For a given mass m (in grams) of an isotope with atomic mass m_{a} (in g mol^{−1}) and a half-life of t_{1/2} (in s), the radioactivity can be calculated using:

$$A_\text{Bq} = \frac{m} {m_\text{a}} N_\text{A} \frac{\ln 2} {t_{1/2}}$$

With $N_\text{A}$ = 6.02214076×10^23 mol-1, the Avogadro constant.

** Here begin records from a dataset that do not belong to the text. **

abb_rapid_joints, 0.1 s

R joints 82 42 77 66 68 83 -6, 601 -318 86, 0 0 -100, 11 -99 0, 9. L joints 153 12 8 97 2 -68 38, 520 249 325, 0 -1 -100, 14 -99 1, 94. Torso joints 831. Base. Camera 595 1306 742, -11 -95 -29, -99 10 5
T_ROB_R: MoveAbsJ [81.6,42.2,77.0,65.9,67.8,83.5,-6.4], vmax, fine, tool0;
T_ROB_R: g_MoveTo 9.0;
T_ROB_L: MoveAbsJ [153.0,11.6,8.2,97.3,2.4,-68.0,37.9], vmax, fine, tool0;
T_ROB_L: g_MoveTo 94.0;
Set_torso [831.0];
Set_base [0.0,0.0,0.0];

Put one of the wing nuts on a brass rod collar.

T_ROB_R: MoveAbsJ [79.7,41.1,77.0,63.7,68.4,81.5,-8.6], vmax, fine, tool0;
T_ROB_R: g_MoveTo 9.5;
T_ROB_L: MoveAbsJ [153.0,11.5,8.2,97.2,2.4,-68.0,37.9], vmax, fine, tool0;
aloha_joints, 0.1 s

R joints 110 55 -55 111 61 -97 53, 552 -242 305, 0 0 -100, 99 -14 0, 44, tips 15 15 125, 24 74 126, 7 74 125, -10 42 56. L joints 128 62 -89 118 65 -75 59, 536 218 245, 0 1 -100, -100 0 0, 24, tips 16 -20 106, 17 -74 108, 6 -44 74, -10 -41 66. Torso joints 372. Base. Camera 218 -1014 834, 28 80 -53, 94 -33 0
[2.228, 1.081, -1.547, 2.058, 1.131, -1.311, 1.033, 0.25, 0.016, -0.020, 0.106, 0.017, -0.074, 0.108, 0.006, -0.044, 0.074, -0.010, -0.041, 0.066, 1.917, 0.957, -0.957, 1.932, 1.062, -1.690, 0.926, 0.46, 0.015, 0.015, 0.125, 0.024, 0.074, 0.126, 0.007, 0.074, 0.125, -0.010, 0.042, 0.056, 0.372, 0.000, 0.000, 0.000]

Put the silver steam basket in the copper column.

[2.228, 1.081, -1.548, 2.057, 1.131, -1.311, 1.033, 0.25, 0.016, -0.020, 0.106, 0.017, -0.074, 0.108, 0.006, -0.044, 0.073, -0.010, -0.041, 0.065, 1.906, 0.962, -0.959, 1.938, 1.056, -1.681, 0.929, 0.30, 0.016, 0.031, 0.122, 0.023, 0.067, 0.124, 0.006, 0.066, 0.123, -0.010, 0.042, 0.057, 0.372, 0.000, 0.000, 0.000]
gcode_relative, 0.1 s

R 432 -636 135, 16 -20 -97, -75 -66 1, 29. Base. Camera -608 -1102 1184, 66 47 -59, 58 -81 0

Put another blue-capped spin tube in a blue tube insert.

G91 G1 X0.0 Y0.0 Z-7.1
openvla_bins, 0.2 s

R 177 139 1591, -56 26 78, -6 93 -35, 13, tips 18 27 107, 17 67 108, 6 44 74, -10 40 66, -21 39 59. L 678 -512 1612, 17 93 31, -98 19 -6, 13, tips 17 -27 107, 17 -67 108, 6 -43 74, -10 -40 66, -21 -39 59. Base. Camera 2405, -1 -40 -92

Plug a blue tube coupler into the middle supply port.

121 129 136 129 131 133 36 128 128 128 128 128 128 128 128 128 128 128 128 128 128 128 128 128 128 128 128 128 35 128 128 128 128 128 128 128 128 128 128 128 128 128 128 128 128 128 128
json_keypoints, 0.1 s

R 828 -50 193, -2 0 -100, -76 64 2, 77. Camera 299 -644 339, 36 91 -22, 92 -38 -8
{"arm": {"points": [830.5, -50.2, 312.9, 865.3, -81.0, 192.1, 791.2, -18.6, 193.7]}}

Since $m/m_\text{a}$ is the number of moles ($n$), the amount of radioactivity $A$ can be calculated by:

$$A_\text{Bq} = nN_\text{A} \frac{\ln 2} {t_{1/2}}$$

For instance, on average each gram of potassium contains 117 micrograms of ^{40}K (all other naturally occurring isotopes are stable) that has a t_{1/2} of 1.277×10^9 years = 4.030×10^16 s, and has an atomic mass of 39.964 g/mol, so the amount of radioactivity associated with a gram of potassium is 30 Bq.

==Examples==

| Isotope | Half-life | Mass of 1 curie | Specific Activity (a) (activity per 1 kg) |
|---|---|---|---|
| ^{232}Th | 1.405×10^{10} years | 9.1 tonnes | 4.07 MBq (110 μCi or 4.07 Rd) |
| ^{238}U | 4.471×10^{9} years | 2.977 tonnes | 12.58 MBq (340 μCi, or 12.58 Rd) |
| ^{235}U | 7.038×10^{8} years | 463 kg | 79.92 MBq (2.160 mCi, or 79.92 Rd) |
| ^{40}K | 1.25×10^{9} years | 140 kg | 262.7 MBq (7.1 mCi, or 262.7 Rd) |
| ^{129}I | 15.7×10^{6} years | 5.66 kg | 6.66 GBq (180 mCi, or 6.66 kRd) |
| ^{99}Tc | 211×10^{3} years | 58 g | 629 GBq (17 Ci, or 629 kRd) |
| ^{239}Pu | 24.11×10^{3} years | 16 g | 2.331 TBq (63 Ci, or 2.331 MRd) |
| ^{240}Pu | 6563 years | 4.4 g | 8.51 TBq (230 Ci, or 8.51MRd) |
| ^{14}C | 5730 years | 0.22 g | 166.5 TBq (4.5 kCi, or 166.5 MRd) |
| ^{226}Ra | 1601 years | 1.01 g | 36.63 TBq (990 Ci, or 36.63 MRd) |
| ^{241}Am | 432.6 years | 0.29 g | 126.91 TBq (3.43 kCi, or 126.91 MRd) |
| ^{238}Pu | 88 years | 59 mg | 629 TBq (17 kCi, or 629 MRd) |
| ^{137}Cs | 30.17 years | 12 mg | 3.071 PBq (83 kCi, or 3.071 GRd) |
| ^{90}Sr | 28.8 years | 7.2 mg | 5.143 PBq (139 kCi, or 5.143 GRd) |
| ^{241}Pu | 14 years | 9.4 mg | 3.922 PBq (106 kCi, or 3.922 GRd) |
| ^{3}H | 12.32 years | 104 μg | 355.977 PBq (9.621 MCi, or 355.977 GRd) |
| ^{228}Ra | 5.75 years | 3.67 mg | 10.101 PBq (273 kCi, or 10.101 GRd) |
| ^{60}Co | 1925 days | 883 μg | 41.884 PBq (1.132 MCi, or 41.884 GRd) |
| ^{210}Po | 138 days | 223 μg | 165.908 PBq (4.484 MCi, or 165.908 GRd) |
| ^{131}I | 8.02 days | 8 μg | 4.625 EBq (125 MCi, or 4.625 TRd) |
| ^{123}I | 13 hours | 518 ng | 71.41 EBq (1.93 GCi, or 71.41 TRd) |
| ^{212}Pb | 10.64 hours | 719 ng | 51.43 EBq (1.39 GCi, or 51.43 TRd) |

==Applications==
The specific activity of radionuclides is particularly relevant when it comes to select them for production for therapeutic pharmaceuticals, as well as for immunoassays or other diagnostic procedures, or assessing radioactivity in certain environments, among several other biomedical applications.